This is for a new feature on http://cssfingerprint.com (see /about for general info).
The feature looks up the sites you've visited in a database of site demographics, and tries to guess what your demographic stats are based on that.
All my demgraphics are in 0..1 probability format, not ratios or absolute numbers or the like.
Essentially, you have a large number of data points that each tend you towards their own demographics. However, just taking the average is poor, because it means that by adding in a lot of generic data, the number goes down.
For example, suppose you've visited sites S0..S50. All except S0 are 48% female; S0 is 100% male. If I'm guessing your gender, I want to have a value close to 100%, not just the 49% that a straight average would give.
Also, consider that most demographics (i.e. everything other than gender) does not have the average at 50%. For example, the average probability of having kids 0-17 is ~37%. The more a given site's demographics are different from this average (e.g. maybe it's a site for parents, or for child-free people), the more it should count in my guess of your status.
What's the best way to calculate this?
For extra credit: what's the best way to calculate this, that is also cheap & easy to do in mysql?
ETA: I think that something approximating what I want is Φ(AVG(z-score ^ 2, sign preserved)). But I'm not sure if this is a good weighting function.
(Φ is the standard normal distribution function - http://en.wikipedia.org/wiki/Standard_normal_distribution#Definition)
A good framework for these kinds of calculations is Bayesian inference. You have a prior distribution of the demographics - eg 50% male, 37% childless, etc. Preferrably, you would have it multivariately: 10% male childless 0-17 Caucasian ..., but you can start with one-at-a-time.
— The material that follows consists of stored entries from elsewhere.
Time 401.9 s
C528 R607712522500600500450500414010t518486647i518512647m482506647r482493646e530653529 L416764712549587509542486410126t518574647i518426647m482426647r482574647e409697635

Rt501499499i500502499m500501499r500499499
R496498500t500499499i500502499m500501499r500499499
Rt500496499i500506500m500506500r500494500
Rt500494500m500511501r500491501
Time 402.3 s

After this prior each site contributes new information about the likelihood of a demographic category, and you get the posterior estimate which informs your final guess. Using some independence assumptions the updating formula is as follows:
posterior odds = (prior odds) * (site likelihood ratio),
where odds = p/(1-p) and the likelihood ratio is a multiplier modifying the odds after visiting the site. There are various formulas for it, but in this case I would just use the above formula for the general population and the site's population to calculate it.
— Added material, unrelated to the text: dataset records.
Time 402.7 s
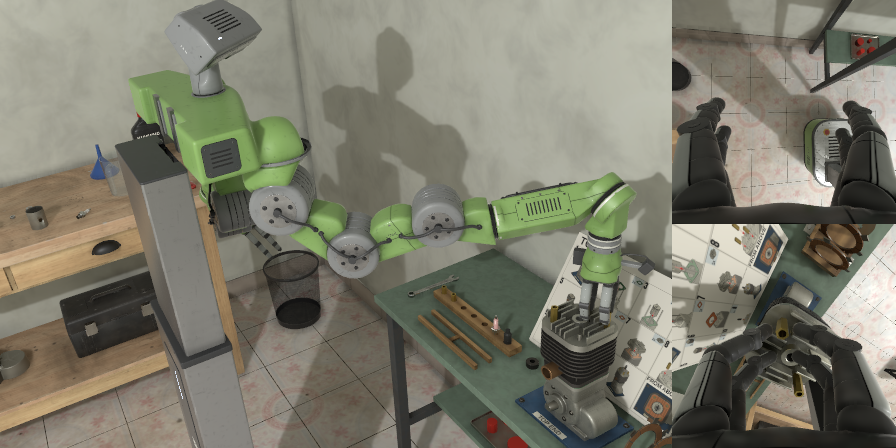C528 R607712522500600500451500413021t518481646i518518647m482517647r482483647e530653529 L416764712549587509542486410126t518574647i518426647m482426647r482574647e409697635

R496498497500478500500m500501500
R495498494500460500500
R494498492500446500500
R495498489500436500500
For example, for a site that has 35% of its visitors in the "under 20" agegroup, which represents 20% of the population, the site likelihood ratio would be
LR = (0.35/0.65) / (0.2/0.8) = 2.154
so visiting this site would raise the odds of being "under 20" 2.154-fold.
A site that is 100% male would have an infinite LR, but you would probably want to limit it somewhat by, say, using only 99.9% male. A site that is 50% male would have an LR of 1, so it would not contribute any information on gender distribution.
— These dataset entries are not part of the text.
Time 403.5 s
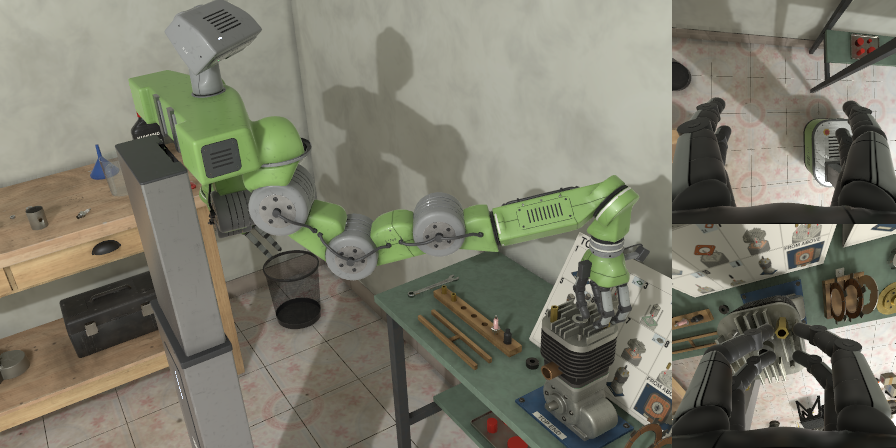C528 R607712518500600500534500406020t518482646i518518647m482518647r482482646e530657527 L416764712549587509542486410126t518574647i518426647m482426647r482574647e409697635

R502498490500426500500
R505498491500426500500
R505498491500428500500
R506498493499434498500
Suppose you start knowing nothing about a person - his or her odds of being "under 20" are 0.2/0.8 = 0.25. Suppose the first site has an LR=2.154 for this outcome - now the odds of being "under 20" becomes 0.25*(2.154) = 0.538 (corresponding to the probability of 35%). If the second site has the same LR, the posterior odds become 1.16, which is already 54%, etc. (probability = odds/(1+odds)). At the end you would pick the category with the highest posterior probability.
There are loads of caveats with these calculations - for example, the assumption of independence likely being wrong, but it can provide a good start.
The naive Bayesian formula for you case looks like this:
SELECT probability
FROM (
SELECT #apriori := CAST(#apriori * ratio / (#apriori * ratio + (1 - #apriori) * (1 - ratio)) AS DECIMAL(30, 30)) AS probability,
#step := #step + 1 AS step
FROM (
SELECT #apriori := 0.5,
#step := 0
) vars,
(
SELECT 0.99 AS ratio
UNION ALL
SELECT 0.48
UNION ALL
SELECT 0.48
UNION ALL
SELECT 0.48
UNION ALL
SELECT 0.48
UNION ALL
SELECT 0.48
UNION ALL
SELECT 0.48
UNION ALL
SELECT 0.48
) q
) q2
ORDER BY
step DESC
LIMIT 1
Quick 'n' dirty: get a male score by multiplying the male probabilities, and a female score by multiplying the female probabilities. Predict the larger. (Actually, don't multiply; sum the log of each probability instead.) I think this is a maximum likelihood estimator if you make the right (highly unrealistic) assumptions.
The standard formula for calculating the weighted mean is given in this question and this question
I think you could look into these approaches and then work out how you calculate your weights.
In your gender example above you could adopt something along the lines of a set of weights {1, ..., 0 , ..., 1} which is a linear decrease from 0 to 1 for gender values of 0% male to 50% and then a corresponding increase up to 100%. If you want the effect to be skewed in favour of the outlying values then you easily come up with a exponential or trigonometric function that provides a different set of weights. If you wanted to then a normal distribution curve will also do the trick.
Related
I have a MySQL database I'm searching through. Lets say this is a database of people. When querying for a specific record, it is possible to find a match 100% on each attribute. But querying the database to find closest match on probability (closest matches on table attributes) is more of the strategy.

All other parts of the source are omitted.